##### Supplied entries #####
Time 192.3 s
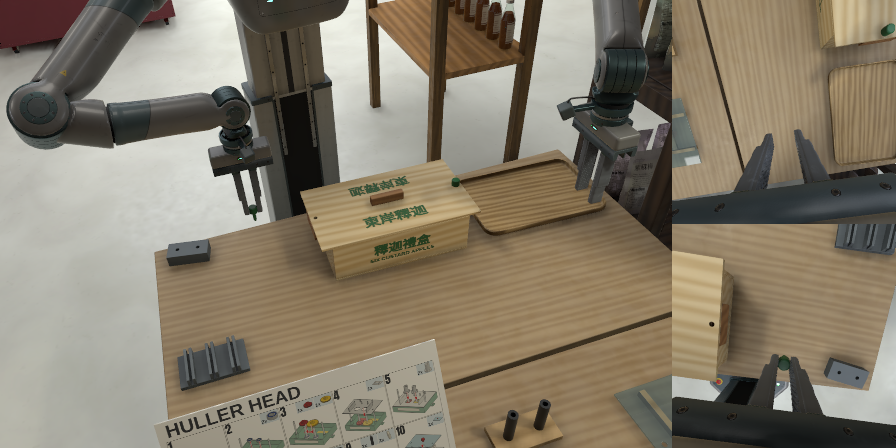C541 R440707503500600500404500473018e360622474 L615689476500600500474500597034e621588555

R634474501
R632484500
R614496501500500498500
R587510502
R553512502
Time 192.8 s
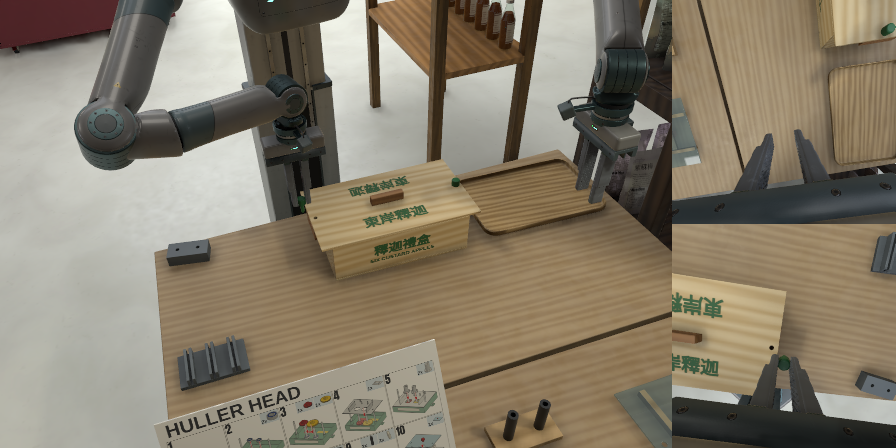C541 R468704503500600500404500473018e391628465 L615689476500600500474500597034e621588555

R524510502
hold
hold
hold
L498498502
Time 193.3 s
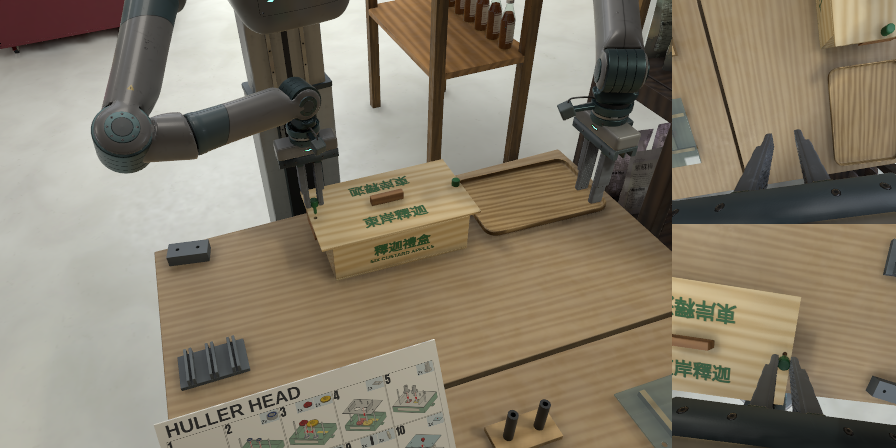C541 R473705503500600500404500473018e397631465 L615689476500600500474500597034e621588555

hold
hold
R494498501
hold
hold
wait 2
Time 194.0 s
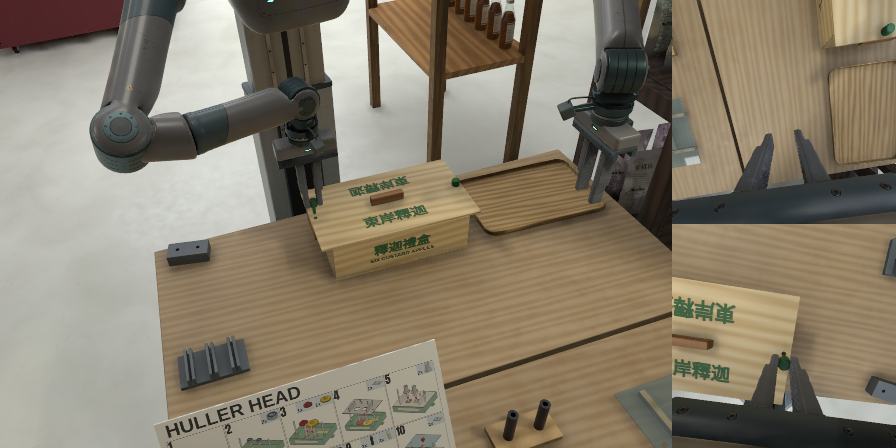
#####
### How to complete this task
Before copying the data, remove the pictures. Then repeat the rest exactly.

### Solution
Time 192.3 s
C541 R440707503500600500404500473018e360622474 L615689476500600500474500597034e621588555

R634474501
R632484500
R614496501500500498500
R587510502
R553512502
Time 192.8 s
C541 R468704503500600500404500473018e391628465 L615689476500600500474500597034e621588555

R524510502
hold
hold
hold
L498498502
Time 193.3 s
C541 R473705503500600500404500473018e397631465 L615689476500600500474500597034e621588555

hold
hold
R494498501
hold
hold
wait 2
Time 194.0 s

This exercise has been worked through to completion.